Given the momentous constitutional changes expected to take place, including removing presidential term limits, these meetings will receive more than the usual attention. Beyond the expected political changes, the meetings also set economic targets and policy priorities around growth, the budget, credit, money supply, etc.

Despite the often dry language in the communique, these meetings may yield interesting economic insights for two reasons.

First, Xi Jinping should have considerably less vested opposition to reform than during the past five years and he may want to use these meetings to strike a strong tone on reform.

Second, the Third Plenum is usually the venue for announcing reform and policy goals, but given the slightly chaotic schedule of recent party meetings, including a quickly convened Second and Third Plenum over recent weeks, the National People’s Congress could carry greater significance.

On Monday, Premier Li Keqiang delivered the Work Report which laid out the economic targets for 2018. While the GDP target was unchanged from the “about 6.5 percent” growth of last year, the report signaled less policy support by lowering the fiscal deficit target to 2.6 percent from 3 percent in 2017.

This is important as a signal in terms of policy bias, but we caution about reading too much into the change. The official budget is only one component of policy support and the majority of fiscal stimulus actually occurs off budget.

Nevertheless, we think the change in deficit target is indicative of a policy stance which has shown a tightening bias since early last year. Other notable changes include omitting monetary (M2) and credit (TSF) targets, the first time they have been absent since 2009.

This might be due to the fact that both data points have become less reliable in recent years and targeting “stable” growth in both would entail substantially lower targets than last year, which could be uncomfortable to communicate. Lastly, a targeted unemployment rate was included for the first time.

Throughout much of the Work Report, and indeed likely to be a major theme throughout the entire National People’s Congress, was a focus on “higher quality” growth and the three goals of preventing risks, alleviating poverty, and pollution reduction.

But the question remains: Are these goals compatible with a 6.5 percent growth target?
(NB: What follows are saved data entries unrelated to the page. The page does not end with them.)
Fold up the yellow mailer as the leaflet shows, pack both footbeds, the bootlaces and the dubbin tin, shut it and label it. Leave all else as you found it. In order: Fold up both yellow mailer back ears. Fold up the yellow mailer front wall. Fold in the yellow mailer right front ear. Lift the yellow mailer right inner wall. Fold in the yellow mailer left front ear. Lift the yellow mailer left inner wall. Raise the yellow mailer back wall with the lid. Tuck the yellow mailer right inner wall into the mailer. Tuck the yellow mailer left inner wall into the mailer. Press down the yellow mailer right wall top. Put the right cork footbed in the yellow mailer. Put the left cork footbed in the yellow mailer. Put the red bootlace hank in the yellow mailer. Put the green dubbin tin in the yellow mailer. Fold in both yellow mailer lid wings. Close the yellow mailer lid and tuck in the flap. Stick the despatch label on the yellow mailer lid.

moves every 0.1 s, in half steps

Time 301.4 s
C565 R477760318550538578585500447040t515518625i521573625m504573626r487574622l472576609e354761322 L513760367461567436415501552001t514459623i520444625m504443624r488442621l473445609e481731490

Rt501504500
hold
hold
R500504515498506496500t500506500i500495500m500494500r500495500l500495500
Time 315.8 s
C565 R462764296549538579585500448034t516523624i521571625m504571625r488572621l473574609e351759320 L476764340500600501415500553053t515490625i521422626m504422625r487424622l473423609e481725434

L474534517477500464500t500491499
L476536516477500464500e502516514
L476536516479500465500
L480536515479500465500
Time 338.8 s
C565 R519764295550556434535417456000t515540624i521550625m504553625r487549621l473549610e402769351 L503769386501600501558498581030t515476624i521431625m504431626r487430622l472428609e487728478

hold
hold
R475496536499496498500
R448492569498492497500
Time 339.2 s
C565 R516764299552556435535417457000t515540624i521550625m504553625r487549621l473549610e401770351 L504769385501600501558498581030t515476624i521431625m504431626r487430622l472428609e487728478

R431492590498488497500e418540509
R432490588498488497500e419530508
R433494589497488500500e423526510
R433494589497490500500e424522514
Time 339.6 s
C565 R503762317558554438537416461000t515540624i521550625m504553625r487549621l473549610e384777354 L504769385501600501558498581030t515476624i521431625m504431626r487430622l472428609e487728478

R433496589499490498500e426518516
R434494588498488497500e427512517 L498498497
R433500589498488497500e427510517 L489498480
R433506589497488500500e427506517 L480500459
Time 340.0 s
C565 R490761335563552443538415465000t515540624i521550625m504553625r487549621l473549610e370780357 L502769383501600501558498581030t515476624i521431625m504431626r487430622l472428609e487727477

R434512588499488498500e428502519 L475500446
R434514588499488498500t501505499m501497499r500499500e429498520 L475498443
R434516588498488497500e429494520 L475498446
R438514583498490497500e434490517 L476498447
With reduced policy support in the form of a lower fiscal deficit target and steadily weaker credit growth, it will be hard to reduce stimulus and maintain steady growth.

This is especially evident given recent data weakness; industrial production volumes (according to our measure) have declined from a high of 6.9 percent year on year in early 2017 to 2.3 percent y/y in December.

PMIs are also showing a downward trend, especially in small and medium enterprises, which is precisely where policy support is supposedly being directed.

If not for the large contribution from net exports last year, and especially in the fourth quarter, growth would be on a weaker footing.

As the economy appears to weaken under tighter policy, and with policy set to tighten further, we will be watching exports closely for signs of negative growth surprises. Last year exports and information technology came to the rescue, but this year involves tougher trade-offs.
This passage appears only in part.